8.2 Dynamic Data Update Mechanism
All assessment data is stored in structured JSON files and open-sourced on GitHub. We will regularly update the latest research results, add newly published relevant papers, and adjust assessment weights and support level scores. Users can contribute new research results or suggest improvements by submitting Pull Requests on GitHub.
Through this open collaborative approach, we hope to collectively improve this assessment framework, enhancing its scientificity and authority.
8.3 Multilingual Support
Considering the international nature of AI consciousness research, the web application provides Chinese-English bilingual support, facilitating use by researchers and readers from different linguistic backgrounds. Users can switch languages anytime for a complete localized experience.
9. Future Work Prospects
In the future, we plan to continue improving and expanding AI consciousness research in the following areas:
1. Automated Assessment Tools: Develop automated tools to regularly crawl the latest research papers and automatically update assessment data. This will greatly improve assessment timeliness and accuracy. Additionally, we hope to try using large models to automatically analyze paper content, extracting information related to assessment indicators, thus reducing manual intervention. Although this might introduce bias, as AI capabilities improve, their assessment results may become increasingly accurate.
2. Interdisciplinary Collaboration: Invite experts from philosophy, neuroscience, psychology and other fields to participate in improving the assessment framework, ensuring indicators at each level are more scientifically sound. This framework is currently just a prototype; we hope to get participation and feedback from more scholars for continuous iteration and optimization.
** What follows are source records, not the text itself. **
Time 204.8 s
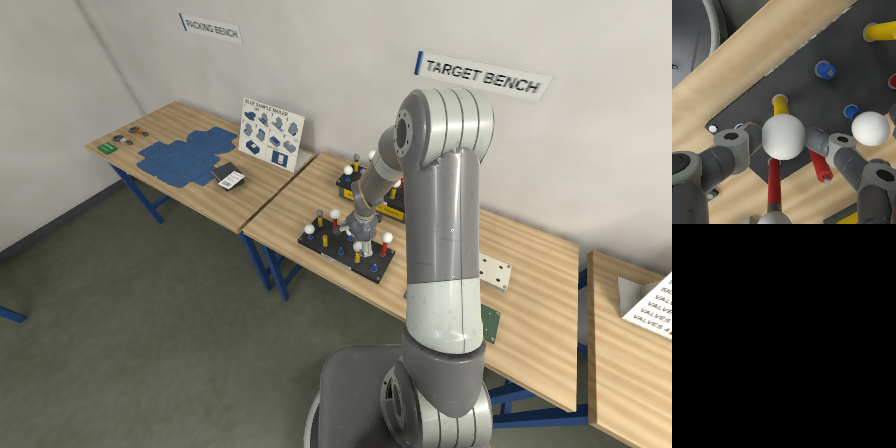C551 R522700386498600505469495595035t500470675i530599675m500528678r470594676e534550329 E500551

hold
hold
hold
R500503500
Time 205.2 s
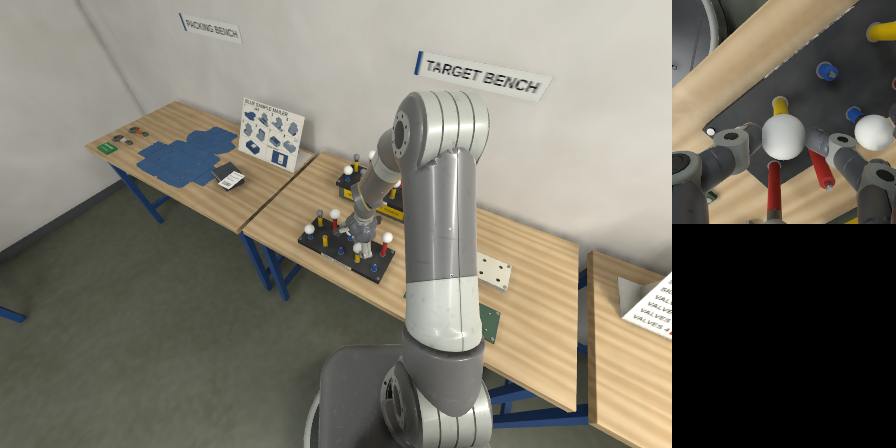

3. Ethics and Social Impact Research: Undoubtedly, AI consciousness research will trigger a series of ethical and social issues. These assessment results might spark public attention and discussion about AI consciousness, which is both an opportunity and potentially a challenge. We should seriously address ethical issues that AI consciousness might bring while avoiding exaggerating AI consciousness.
10. Conclusion
This paper introduces the research background and current status of AI consciousness research, proposing a multi-level assessment framework to systematically and effectively evaluate AI consciousness levels. This framework defines 12 indicators across philosophical, neuroscience, and psychology levels, finding the most relevant research results for each indicator from recent years and analyzing each academic paper's support level for indicators. We defined weights for each level and indicator, and weighted summation of all indicator support levels gives the comprehensive support level for AI consciousness under this framework. It must be emphasized that the final comprehensive support level is only the performance of existing research under this framework, affected by errors described in Section 7, and should avoid using this result as evidence for AI consciousness—it's provided only for reader reference.
Consciousness research itself is a direction full of controversy and ongoing debate; any theory or statement will face opposition. Research on AI consciousness not only faces these controversies but also triggers ethical questioning. In the long term, we may very likely face the outcome of machines having consciousness, and the starting point of this path may have already begun.
The author acknowledges that, due to their own limitations, the text may contain errors or omissions. Constructive feedback is appreciated.